6. Proclaiming the Gospel is a perennial task and joy for the Church of Jesus Christ. Rarely if ever has it been more pressing a need, more urgent a duty, and more ennobling a vocation than in these times when mankind stands poised between unprecedented fulfillment and equally unprecedented calamity.
13. Education is one of the most important ways by which the Church fulfills its commitment to the dignity of the person and the building of community. Community is central to educational ministry both as a necessary condition and an ardently desired goal. The educational efforts of the Church must therefore be directed to forming persons-in-community; for the education of the individual Christian is important not only to his solitary destiny but also to the destinies of the many communities in which he lives.
14. The educational mission of the Church is an integrated ministry embracing three interlocking dimensions: the message revealed by God (didache) which the Church proclaims; fellowship in the life of the Holy Spirit (koinonia); service to the Christian community and the entire human community (diakonia). While these three essential elements can be separated for the sake of analysis, they are joined in the one educational ministry. Each educational program or institution under Church sponsorship is obliged to contribute in it own way to the realization of the threefold purpose within the total educational ministry...
MESSAGE:
16. Revelation is the act by which God unfolds to mankind the mystery of Himself and His plan for salvation. In Jesus, the Son of God, the message of the Old Law was fulfilled and the fullness of God's message was communicated. At the time of the Apostles the message of salvation was completed, and we therefore "await no further new public revelation before the glorious manifestation of our Lord Jesus Christ" (Dei Verbum, 4). It is this message, this doctrine, which the Church is called to proclaim authentically and fully.
COMMUNITY:
22. As God's plan unfolds in the life of an individual Christian, he grows in awareness that, as a child of God, he does not live in isolation from others. From the moment of Baptism he becomes a member of a new and larger family, the Christian community. Reborn in Baptism, he is joined to others in common faith, hope, and love. This community is based not on force or accident of geographic location or even on deeper ties of ethnic origin, but on the life of the Spirit which unites its members in a unique fellowship so intimate that Paul likens it to a body of which each individual is a part and Jesus Himself is the Head...
SERVICE:
28. The experience of Christian community leads naturally to service. Christ gives His people different gifts not only for themselves but for others. Each must serve the other for the good of all. The Church is a servant community in which those who hunger are to be filled; the ignorant are to be taught; the homeless to receive shelter; the sick cared for; the distressed consoled; the oppressed set free -- all so that men may more fully realize their human potential and more readilty enjoy life with God now and eternally.

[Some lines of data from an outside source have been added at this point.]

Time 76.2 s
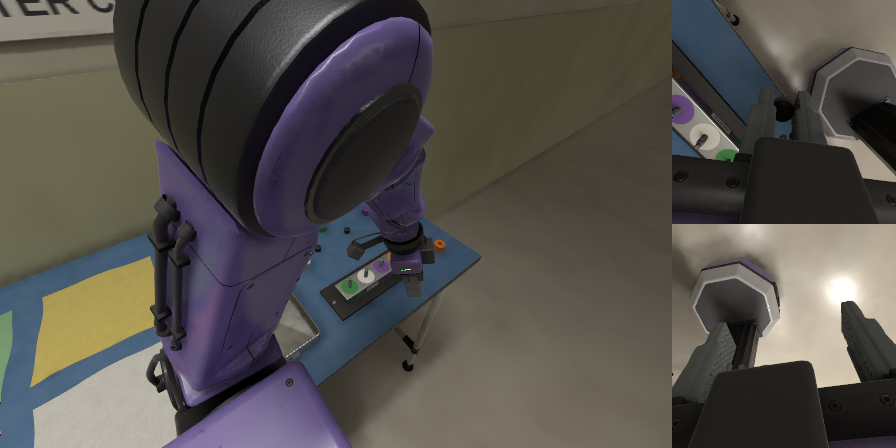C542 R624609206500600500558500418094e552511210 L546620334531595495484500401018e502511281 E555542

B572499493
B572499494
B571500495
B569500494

29. But the Christian community should not be concerned only for itself. Christ did not intend it to live walled off from the world any more than He intended each person to work out his destiny in isolation from others. Fidelity to the will of Christ joins His community with the total human community...
31. Beyond question the vision of the threefold educational ministry presented here is an ambitious one. Were it of human origin, one might well despair of its attainment. But since it represents God's plan, it must be energetically pursued...
Looking at this document, two things strike me -- the emphasis (which I have highlighted) on the Plan of God ("In all wisdom and insight, he has made known to us the mystery 5 of his will in accord with his favor that he set forth in him as a plan for the fullness of times, to sum up all things in Christ, in heaven and on earth" -- Ephesians 1:8c-10) and the central importance placed on community (which the document defines as: "fellowship in the life of the Holy Spirit"). To teach as Jesus did, then, is not a question of imparting information but of orienting hearts and minds and souls to the communital dimension of life and the plan of God for cosmic communion in Christ ("to sum up all things in Christ...").
These should be the measures we use to decide whether a catechetical method is "working" or is even worthy of being called "Catholic": How does it build, sustain, and encourage koinonia? How does it educate us to the Plan of God?